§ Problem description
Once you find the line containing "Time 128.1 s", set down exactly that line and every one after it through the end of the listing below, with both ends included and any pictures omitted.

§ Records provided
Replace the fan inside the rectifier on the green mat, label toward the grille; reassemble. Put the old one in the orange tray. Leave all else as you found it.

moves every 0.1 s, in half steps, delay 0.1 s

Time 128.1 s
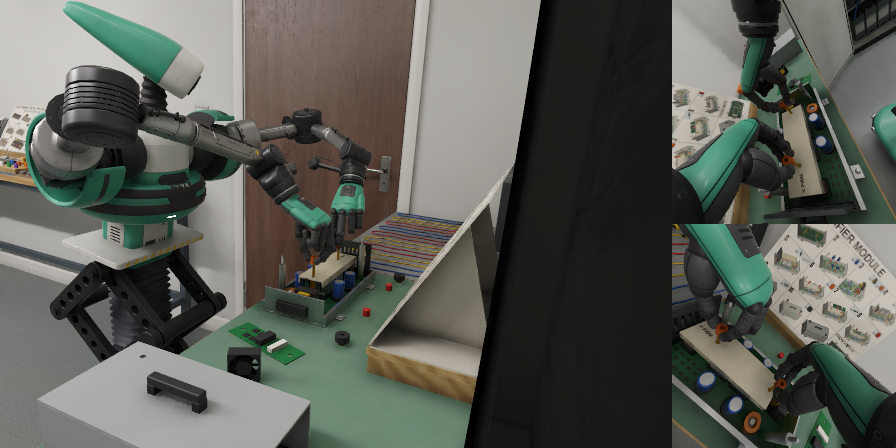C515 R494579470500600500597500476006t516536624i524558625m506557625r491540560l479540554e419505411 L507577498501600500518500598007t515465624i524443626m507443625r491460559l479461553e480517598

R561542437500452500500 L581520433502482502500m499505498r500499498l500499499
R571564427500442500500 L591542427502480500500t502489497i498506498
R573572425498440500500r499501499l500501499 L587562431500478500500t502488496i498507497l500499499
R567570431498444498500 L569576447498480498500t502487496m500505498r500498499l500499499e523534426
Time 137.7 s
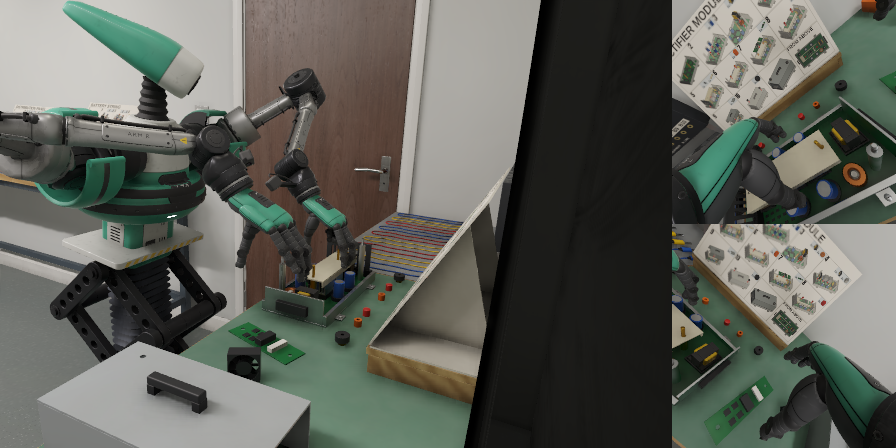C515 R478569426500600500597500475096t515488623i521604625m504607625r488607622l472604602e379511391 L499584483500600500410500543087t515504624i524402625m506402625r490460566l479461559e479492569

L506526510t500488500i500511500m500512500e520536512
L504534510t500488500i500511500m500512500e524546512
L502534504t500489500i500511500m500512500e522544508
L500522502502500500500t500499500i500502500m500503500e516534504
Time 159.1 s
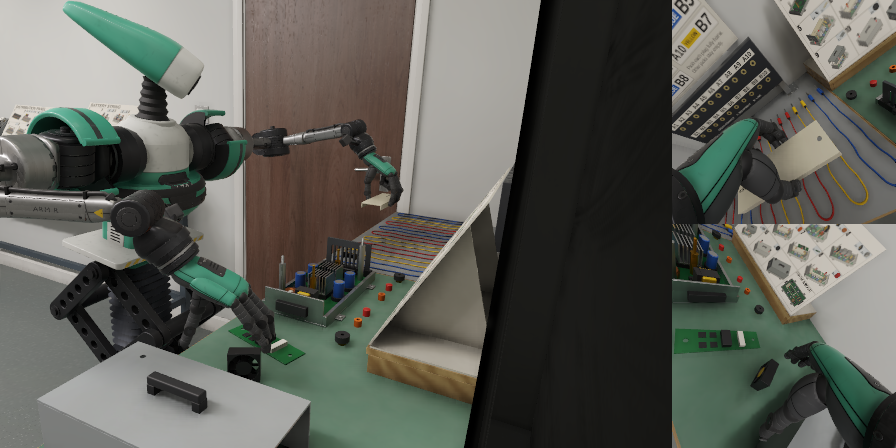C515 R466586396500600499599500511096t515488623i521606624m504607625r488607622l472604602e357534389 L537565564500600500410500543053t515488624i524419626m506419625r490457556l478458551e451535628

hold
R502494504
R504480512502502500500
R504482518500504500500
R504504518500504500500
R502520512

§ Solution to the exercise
Time 128.1 s
C515 R494579470500600500597500476006t516536624i524558625m506557625r491540560l479540554e419505411 L507577498501600500518500598007t515465624i524443626m507443625r491460559l479461553e480517598

R561542437500452500500 L581520433502482502500m499505498r500499498l500499499
R571564427500442500500 L591542427502480500500t502489497i498506498
R573572425498440500500r499501499l500501499 L587562431500478500500t502488496i498507497l500499499
R567570431498444498500 L569576447498480498500t502487496m500505498r500498499l500499499e523534426
Time 137.7 s
C515 R478569426500600500597500475096t515488623i521604625m504607625r488607622l472604602e379511391 L499584483500600500410500543087t515504624i524402625m506402625r490460566l479461559e479492569

L506526510t500488500i500511500m500512500e520536512
L504534510t500488500i500511500m500512500e524546512
L502534504t500489500i500511500m500512500e522544508
L500522502502500500500t500499500i500502500m500503500e516534504
Time 159.1 s
C515 R466586396500600499599500511096t515488623i521606624m504607625r488607622l472604602e357534389 L537565564500600500410500543053t515488624i524419626m506419625r490457556l478458551e451535628

hold
R502494504
R504480512502502500500
R504482518500504500500
R504504518500504500500
R502520512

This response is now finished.